Will the thing is to like heresy is for a long time they weren't dealt with violently it was normally squash doubt through council's. It was the evolution of the papacy and its need for control that push this violence with Heretics. And it honestly has to start for a reason that's organic it's normally starting from a reaction or a theological debate. The reason that Orthodoxy doesn't really go through heresy and it doesn't especially by the beginning time for the game is because they have so clearly laid out the dogma and the theology. Also you see this with the Eastern Church fathers is that it's not this judicial idea of salvation but this idea of returning to life to be fully Alive to be fully human and it is ongoing process throught theosis. We're here in the west you have this judicial theology this developing Theology and the raw opulence and temporal secular power of the Bishops. And even looking at the Holy Roman Empire during the example because it would so married to the Imperial ministration that Bishop all came from nobility it was very rare that it was some Parish priest at rose up. And because they weld secular power and they had Mistresses it was fairly common actually incredibly so of you know paying a tax for clerical concubine. So other words you're going to have to come up with these heresies await also respond to the decadence in the the church.

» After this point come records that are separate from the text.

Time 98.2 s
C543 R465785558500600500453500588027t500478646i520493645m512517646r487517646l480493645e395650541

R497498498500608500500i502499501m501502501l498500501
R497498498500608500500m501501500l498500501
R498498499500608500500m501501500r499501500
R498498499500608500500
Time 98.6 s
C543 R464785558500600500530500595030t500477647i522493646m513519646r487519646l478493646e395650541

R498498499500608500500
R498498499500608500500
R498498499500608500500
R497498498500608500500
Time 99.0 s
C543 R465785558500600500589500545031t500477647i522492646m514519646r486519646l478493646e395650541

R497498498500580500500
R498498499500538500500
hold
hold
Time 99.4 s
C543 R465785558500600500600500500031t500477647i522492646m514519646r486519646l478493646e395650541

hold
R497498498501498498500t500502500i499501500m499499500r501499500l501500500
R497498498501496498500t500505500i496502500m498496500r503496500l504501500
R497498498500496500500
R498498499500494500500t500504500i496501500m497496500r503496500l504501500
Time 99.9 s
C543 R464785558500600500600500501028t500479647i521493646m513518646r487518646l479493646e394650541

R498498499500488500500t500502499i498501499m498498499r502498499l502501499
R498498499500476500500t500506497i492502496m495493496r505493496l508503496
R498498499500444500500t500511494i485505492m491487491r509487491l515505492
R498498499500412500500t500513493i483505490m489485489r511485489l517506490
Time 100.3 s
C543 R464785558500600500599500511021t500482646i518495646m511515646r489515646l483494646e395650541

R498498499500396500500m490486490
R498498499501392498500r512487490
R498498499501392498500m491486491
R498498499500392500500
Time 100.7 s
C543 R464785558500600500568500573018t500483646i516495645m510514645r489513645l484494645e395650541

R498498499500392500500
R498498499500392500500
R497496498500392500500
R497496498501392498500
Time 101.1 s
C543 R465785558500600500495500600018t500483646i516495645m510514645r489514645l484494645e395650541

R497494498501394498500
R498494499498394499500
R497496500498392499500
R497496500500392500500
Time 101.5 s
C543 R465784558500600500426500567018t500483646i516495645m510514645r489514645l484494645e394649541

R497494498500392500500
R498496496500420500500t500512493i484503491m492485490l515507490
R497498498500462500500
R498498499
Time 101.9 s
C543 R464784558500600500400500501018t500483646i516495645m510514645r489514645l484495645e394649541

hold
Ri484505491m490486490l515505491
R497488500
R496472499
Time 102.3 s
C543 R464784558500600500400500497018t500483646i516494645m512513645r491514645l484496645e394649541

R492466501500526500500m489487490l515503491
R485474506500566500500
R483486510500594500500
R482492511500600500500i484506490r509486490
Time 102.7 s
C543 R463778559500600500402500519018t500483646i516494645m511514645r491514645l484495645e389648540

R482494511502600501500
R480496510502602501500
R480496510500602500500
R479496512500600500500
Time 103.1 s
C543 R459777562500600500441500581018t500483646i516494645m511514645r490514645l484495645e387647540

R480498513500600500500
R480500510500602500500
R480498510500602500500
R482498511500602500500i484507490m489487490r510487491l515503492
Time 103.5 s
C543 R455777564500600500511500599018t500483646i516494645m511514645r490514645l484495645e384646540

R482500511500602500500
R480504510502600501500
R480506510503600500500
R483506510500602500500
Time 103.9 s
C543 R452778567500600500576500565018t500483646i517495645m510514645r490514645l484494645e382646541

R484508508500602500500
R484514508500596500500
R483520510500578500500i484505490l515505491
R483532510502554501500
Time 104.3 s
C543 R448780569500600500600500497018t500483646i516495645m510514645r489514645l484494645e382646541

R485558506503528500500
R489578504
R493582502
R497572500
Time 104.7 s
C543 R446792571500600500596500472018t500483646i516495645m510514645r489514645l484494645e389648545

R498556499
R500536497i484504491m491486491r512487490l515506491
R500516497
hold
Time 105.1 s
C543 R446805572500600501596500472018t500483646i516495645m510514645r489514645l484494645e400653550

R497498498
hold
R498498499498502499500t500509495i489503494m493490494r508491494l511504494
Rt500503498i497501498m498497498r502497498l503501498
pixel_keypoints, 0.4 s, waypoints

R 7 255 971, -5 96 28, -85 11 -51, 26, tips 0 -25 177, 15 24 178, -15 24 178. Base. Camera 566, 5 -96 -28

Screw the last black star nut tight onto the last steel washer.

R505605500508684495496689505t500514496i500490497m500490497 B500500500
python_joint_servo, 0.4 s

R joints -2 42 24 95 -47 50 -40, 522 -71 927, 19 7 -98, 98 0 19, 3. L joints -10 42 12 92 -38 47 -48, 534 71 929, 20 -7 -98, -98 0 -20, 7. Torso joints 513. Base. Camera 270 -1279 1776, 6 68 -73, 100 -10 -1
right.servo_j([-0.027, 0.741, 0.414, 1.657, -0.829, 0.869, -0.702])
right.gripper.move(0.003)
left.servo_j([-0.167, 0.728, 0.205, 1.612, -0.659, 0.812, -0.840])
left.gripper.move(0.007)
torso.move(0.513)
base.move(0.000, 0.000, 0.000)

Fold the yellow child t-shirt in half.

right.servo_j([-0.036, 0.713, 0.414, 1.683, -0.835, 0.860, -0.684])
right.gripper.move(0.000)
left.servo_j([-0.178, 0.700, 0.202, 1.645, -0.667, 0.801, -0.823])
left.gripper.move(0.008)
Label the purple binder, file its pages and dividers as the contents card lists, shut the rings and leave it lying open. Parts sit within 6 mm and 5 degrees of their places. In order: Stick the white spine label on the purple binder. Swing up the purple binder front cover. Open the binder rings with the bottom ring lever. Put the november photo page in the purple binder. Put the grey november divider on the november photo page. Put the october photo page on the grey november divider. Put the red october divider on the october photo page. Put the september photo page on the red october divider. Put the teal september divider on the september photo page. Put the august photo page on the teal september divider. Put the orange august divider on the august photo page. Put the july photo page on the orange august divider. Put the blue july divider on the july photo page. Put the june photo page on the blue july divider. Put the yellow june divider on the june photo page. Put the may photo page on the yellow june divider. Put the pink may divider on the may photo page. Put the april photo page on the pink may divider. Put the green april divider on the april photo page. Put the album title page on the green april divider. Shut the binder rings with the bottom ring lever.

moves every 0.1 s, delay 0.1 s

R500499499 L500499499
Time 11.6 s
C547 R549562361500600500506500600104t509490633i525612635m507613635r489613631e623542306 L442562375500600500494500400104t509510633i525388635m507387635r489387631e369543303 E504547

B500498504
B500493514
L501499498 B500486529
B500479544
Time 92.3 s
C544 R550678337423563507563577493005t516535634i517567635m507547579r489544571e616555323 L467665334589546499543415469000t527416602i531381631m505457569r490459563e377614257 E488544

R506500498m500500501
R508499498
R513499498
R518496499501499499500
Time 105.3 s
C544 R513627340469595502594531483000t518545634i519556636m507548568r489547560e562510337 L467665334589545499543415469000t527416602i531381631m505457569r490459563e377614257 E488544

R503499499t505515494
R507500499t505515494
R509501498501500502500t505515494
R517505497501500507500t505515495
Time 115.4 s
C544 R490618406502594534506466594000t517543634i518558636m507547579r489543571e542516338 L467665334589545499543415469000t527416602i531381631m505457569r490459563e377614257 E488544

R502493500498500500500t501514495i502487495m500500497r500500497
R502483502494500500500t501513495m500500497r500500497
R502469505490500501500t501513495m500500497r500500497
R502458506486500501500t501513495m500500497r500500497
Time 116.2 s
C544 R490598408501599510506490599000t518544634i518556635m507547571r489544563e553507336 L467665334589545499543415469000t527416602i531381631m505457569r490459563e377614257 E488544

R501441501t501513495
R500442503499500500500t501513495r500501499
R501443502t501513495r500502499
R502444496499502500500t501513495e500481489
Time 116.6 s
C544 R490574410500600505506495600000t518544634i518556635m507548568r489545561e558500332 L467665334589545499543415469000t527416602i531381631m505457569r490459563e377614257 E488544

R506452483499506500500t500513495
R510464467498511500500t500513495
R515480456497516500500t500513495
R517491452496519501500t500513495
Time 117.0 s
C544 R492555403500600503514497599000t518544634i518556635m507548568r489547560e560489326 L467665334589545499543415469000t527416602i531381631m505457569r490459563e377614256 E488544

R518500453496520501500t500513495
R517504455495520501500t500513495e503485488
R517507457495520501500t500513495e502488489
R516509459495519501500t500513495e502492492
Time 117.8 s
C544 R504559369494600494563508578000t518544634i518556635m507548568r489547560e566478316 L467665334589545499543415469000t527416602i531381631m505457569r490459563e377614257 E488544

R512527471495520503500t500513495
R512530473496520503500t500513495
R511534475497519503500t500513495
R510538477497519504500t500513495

What are you talking about? Eastern Orthodoxy DID have heresies!

Have you ever heard of Iconoclasm?
 
So there will be no retinues at all then? Well theres one reason never to buy this game.

There will be "men-at-arms" in stead. They sound like retinues (high quality troops whose unit composition you can choose), but are raised like levies. So closer to how armies of the era functioned, with vassals supplying a certain number of troops equipped a certain way in times of war, but not having them be a standing army.

Perhaps the Knights will have honor guards that are always "raised", but so far we don't know.